Bagi ratusan pengungsi lain yang meninggalkan tanah air mereka dan sekarang tidur di tanah taman umum di belakang Madinah, bahaya perjalanan di masa depan dengan kapal yang tidak aman tidak ada apa-apanya jika dibandingkan dengan kengerian masa lalu mereka.

Menurut Kementerian Dalam Negeri Italia, lebih dari 78.000 orang telah menyeberang dari Afrika Utara ke Italia tahun ini, lebih dari dua kali lipat jumlah tahun lalu.

Lebih dari 42.000 orang meninggalkan Tunisia. Lesunya perekonomian di sana ditambah dengan ledakan kekerasan rasis, yang dipicu oleh pidato Presiden Kais Saied pada bulan Februari, telah menambah urgensi eksodus pengungsi ke Eropa yang sering kali menimbulkan korban jiwa.

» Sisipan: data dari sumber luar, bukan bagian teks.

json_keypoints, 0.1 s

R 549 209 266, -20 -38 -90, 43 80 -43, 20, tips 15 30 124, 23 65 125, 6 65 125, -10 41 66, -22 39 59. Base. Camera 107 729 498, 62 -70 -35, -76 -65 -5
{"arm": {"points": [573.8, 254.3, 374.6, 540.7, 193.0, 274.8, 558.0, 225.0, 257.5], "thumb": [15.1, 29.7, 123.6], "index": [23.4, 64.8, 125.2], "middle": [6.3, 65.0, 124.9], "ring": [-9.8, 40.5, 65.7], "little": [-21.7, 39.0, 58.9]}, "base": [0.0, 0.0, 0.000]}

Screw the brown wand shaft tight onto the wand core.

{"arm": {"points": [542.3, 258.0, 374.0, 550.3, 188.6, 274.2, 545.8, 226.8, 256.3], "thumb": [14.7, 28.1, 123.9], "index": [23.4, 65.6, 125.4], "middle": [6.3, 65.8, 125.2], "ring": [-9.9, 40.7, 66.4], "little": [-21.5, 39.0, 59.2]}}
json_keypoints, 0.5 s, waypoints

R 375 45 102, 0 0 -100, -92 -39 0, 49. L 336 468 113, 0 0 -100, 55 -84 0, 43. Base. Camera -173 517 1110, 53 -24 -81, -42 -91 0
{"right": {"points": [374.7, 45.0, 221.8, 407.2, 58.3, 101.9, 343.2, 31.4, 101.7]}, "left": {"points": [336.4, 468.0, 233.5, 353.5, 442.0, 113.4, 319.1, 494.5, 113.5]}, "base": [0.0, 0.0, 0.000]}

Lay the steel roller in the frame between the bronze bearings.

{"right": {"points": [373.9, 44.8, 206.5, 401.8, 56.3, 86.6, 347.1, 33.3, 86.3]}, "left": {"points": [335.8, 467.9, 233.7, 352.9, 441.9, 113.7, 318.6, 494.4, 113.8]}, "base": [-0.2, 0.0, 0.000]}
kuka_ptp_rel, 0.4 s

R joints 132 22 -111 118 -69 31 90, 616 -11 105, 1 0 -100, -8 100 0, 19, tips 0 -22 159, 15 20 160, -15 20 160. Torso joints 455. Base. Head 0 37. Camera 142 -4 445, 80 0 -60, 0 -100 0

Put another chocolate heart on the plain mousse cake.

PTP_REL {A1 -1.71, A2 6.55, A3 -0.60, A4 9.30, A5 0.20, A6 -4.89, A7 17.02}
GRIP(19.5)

Keganasan pogrom yang mengguncang Tunisia setelah pidato presiden tersebut tampaknya telah mereda.

Namun di Sfax, kebencian dan prasangka tetap ada seiring dengan meningkatnya jumlah laki-laki, perempuan dan anak-anak yang terus berdatangan, tingginya angka pengangguran dan pemerintah mengabaikan layanan dasar, seperti meninggalkan kota untuk memilah-milah sampah selama berhari-hari.

“Mereka datang mencari saya tadi malam, para pemuda Tunisia,” kata seorang pria Gambia berusia 24 tahun.

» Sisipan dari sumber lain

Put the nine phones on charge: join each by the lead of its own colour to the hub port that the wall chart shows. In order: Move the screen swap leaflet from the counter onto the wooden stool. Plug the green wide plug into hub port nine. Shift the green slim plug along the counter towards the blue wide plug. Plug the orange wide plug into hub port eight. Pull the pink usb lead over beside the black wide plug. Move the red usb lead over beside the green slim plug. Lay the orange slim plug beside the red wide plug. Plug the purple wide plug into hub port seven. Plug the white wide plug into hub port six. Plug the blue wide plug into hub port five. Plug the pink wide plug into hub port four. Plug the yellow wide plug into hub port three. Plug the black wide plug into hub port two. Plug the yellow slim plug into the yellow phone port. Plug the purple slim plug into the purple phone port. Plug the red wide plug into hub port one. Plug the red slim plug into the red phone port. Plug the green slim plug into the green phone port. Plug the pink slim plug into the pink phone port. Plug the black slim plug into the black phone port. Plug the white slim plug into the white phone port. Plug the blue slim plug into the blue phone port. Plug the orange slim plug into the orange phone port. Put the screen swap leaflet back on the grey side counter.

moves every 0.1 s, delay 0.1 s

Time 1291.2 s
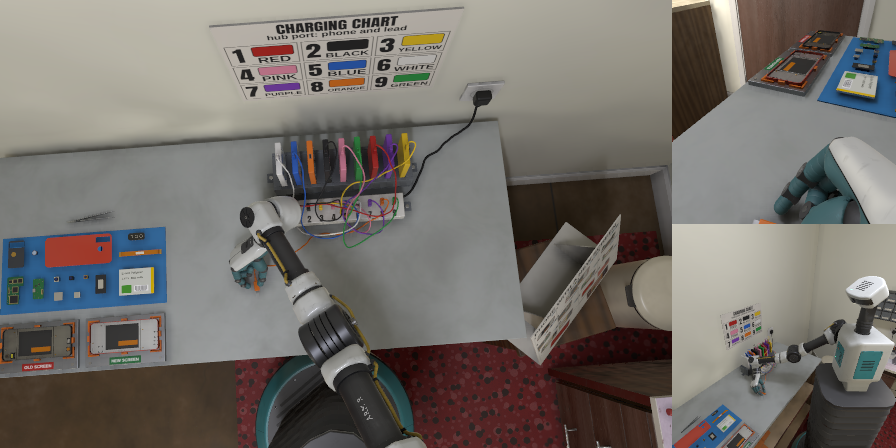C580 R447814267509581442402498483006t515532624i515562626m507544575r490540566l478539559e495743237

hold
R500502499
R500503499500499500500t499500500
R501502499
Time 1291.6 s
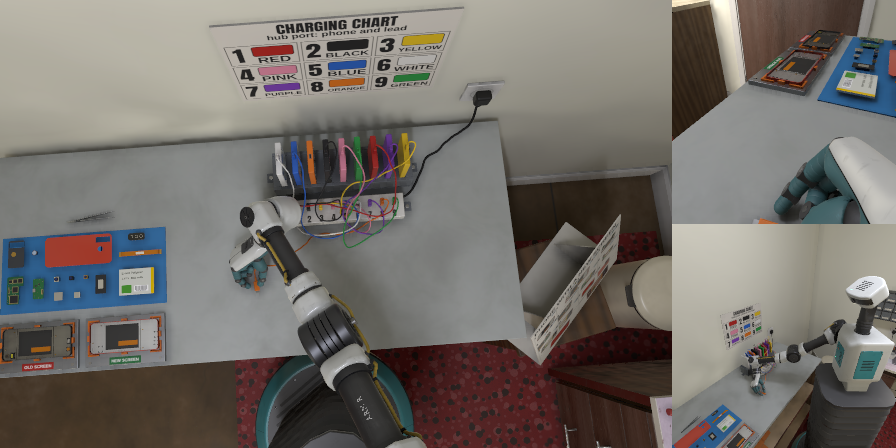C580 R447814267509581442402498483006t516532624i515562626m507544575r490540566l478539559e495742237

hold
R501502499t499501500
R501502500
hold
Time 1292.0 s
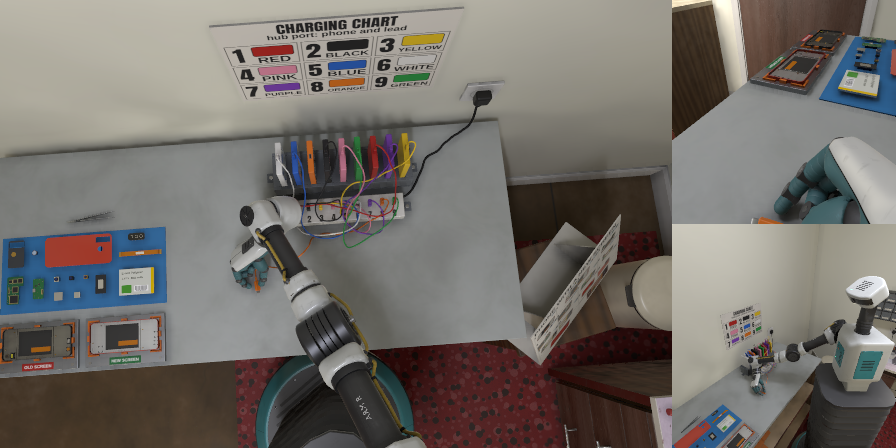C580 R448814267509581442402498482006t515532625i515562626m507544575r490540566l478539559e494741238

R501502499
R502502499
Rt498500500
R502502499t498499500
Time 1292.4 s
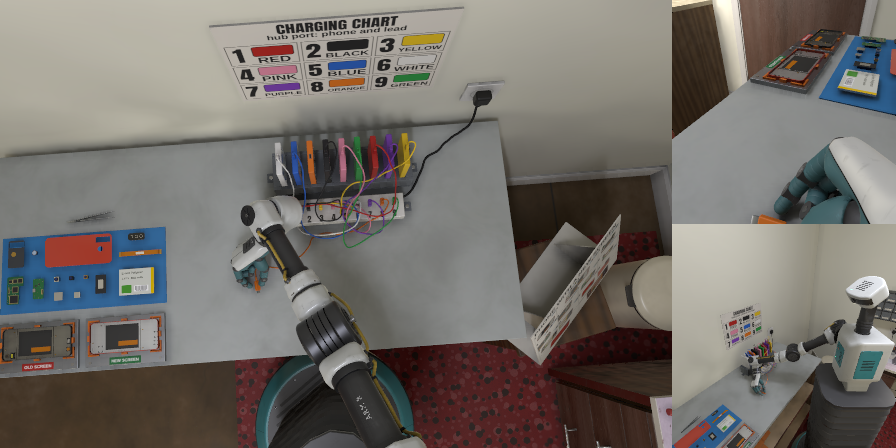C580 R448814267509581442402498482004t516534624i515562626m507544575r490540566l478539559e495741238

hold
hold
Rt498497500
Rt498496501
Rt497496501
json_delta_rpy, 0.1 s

“Ini adalah ketiga kalinya dalam sebulan sejak saya kehilangan rumah,” tambahnya, mengacu pada serentetan serangan yang dimulai pada bulan Juli. “Mereka mengambil ponsel dan paspor saya.”

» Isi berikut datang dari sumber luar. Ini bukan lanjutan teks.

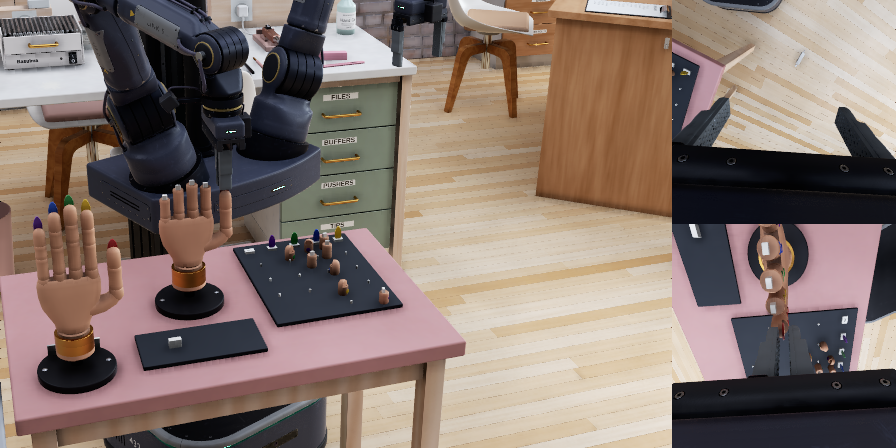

Banyak warga Afrika sub-Sahara, baik yang tinggal di Sfax dan berencana berlayar ke Eropa, diusir dari rumah mereka dan dipecat dari pekerjaan mereka pada bulan Juli ketika kematian seorang pria lokal, Nizar Amri, 41 tahun, dilaporkan. terlibat dalam serangan rutin terhadap komunitas Kulit Hitam, menyebabkan banyaknya kekerasan.

Rumah-rumah digeledah oleh massa dan penghuninya, termasuk anak-anak, dibuang ke jalan.

Pihak berwenang turun tangan dan rekaman di media sosial menunjukkan petugas keamanan mengikat keluarga di dalam bus. Banyak dari orang-orang ini kemudian ditinggalkan di perbatasan Tunisia tanpa makanan atau air.

“Mereka membawa banyak teman saya ke padang pasir,” kata perempuan berusia 24 tahun itu tentang pihak berwenang.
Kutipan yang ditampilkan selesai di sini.